In one or more embodiments of the present disclosure, an electrical connector is provided that includes a housing and a plurality of electrical conductors held within the housing. The housing includes a front wall and a mating shroud protruding forward from the front wall. The mating shroud defines a port configured to receive a mating circuit card therein. The housing defines a nesting cavity extending rearward from the front wall along a bottom end of the housing. The nesting cavity is spaced apart vertically from the mating shroud and is configured to accommodate a discrete, second connector therein such that the mating shroud is disposed above the second connector. Each of the electrical conductors includes a mating contact disposed within the mating shroud and a mounting contact that projects beyond the bottom end of the housing to electrically connect to a circuit board. The electrical conductors are arranged as outer conductors and inner conductors. The mating contacts of the outer and inner conductors are configured to engage opposite sides of the mating circuit card. The mounting contacts of the inner conductors are disposed between the nesting cavity and the mounting contacts of the outer conductors along a longitudinal axis of the electrical connector. A pitch defined between the outer conductors and the inner conductors increases along lengths of the electrical conductors from the mating contacts to the mounting contacts such that the pitch is greater at the mounting contacts than at the mating contacts.

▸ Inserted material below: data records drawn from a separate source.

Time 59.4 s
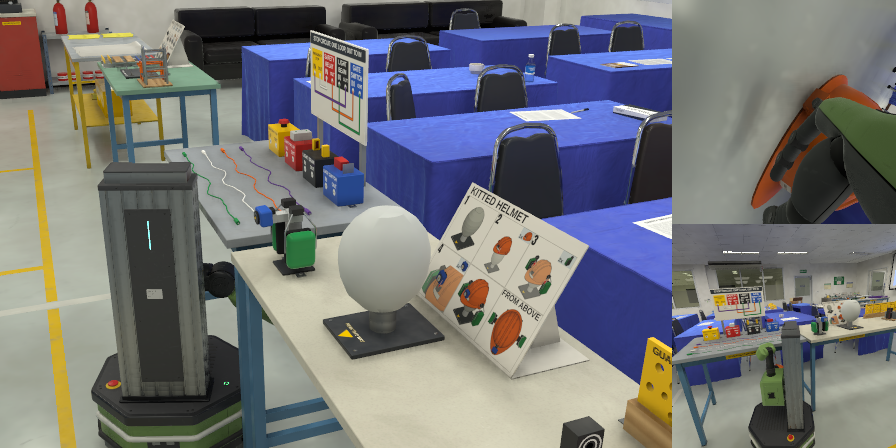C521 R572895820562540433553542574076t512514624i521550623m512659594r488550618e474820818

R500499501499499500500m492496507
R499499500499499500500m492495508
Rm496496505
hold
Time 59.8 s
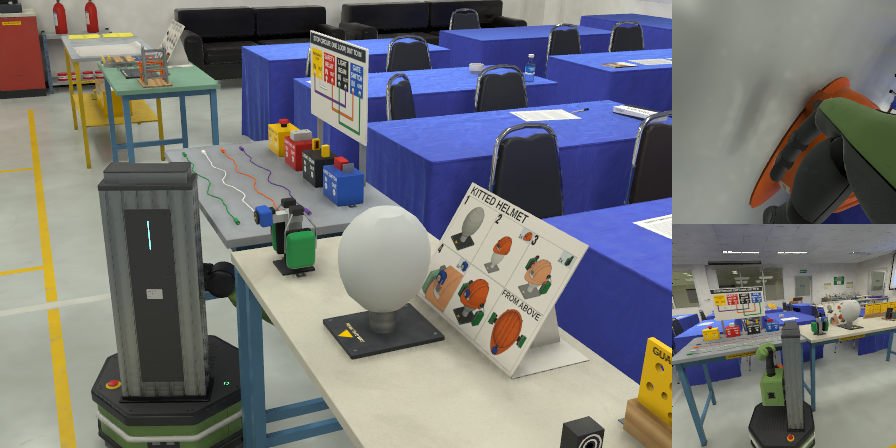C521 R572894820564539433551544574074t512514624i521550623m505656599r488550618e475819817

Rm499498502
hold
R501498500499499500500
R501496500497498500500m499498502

Embodiments of the present disclosure provide a novel and non-obvious stacked dual connector system that remedies or at least diminishes the signal transmission issues associated with known multi-port connectors and stacked connector at high signal transmission speeds. For example, the upper or stacking connector in the dual connector system defines a nesting cavity that receives at least a portion of a lower or compact connector therein. The stacking connector according to one or more embodiments described herein may be more expansive relative to the size of the nesting cavity than known stacked dual connector systems. The expansive size of the stacking connector may allow the elongated signal conductors within the stacking connector to be more spaced apart from each other and from the signal conductors of the compact connector than known stacked dual connector systems. The increased space afforded to the elongated signal conductors may improve electrical performance of the dual connector system by increasing the electrical isolation of the signal conductors and/or providing more room to accommodate shielding components around the signal conductors.
The first connector 102 includes a mating end 108 and a mounting end 110. The second connector 104 also includes a respective mating end 112 and a respective mounting end 114. The mating ends 108, 112 of the connectors 102, 104 each include at least one mating interface configured to engage a corresponding mating connector. In the illustrated embodiment, the first connector 102 defines a first port 116 configured to receive a first mating circuit card 118 therein to electrically connect the first connector 102 to the first mating circuit card 118. The second connector 104 defines a second port 120 configured to receive a second mating circuit card 122 therein to electrically connect the second connector 104 to the second mating circuit card 122. The second port 120 is disposed between the circuit board 106 and the first port 116 along a height of the stacked dual connector system 100. As a result, the first port 116 is referred to herein as an upper port 116, and the second port 120 is referred to as a lower port 120. The mounting ends 110, 114 of the first and second connectors 102, 104 engage and mount to the circuit board 106.
Each of the first and second mating circuit cards 118, 122 may be a component of a corresponding mating connector (not shown), such as a cable-mounted plug connector. For example, the first mating circuit card 118 may be a component of a first input/output (I/O) transceiver module (not shown), and the second mating circuit card 122 may be a component of a second I/O transceiver module (not shown). The I/O transceiver modules may be configured to transmit information in the form of electrical signals and/or optical signals.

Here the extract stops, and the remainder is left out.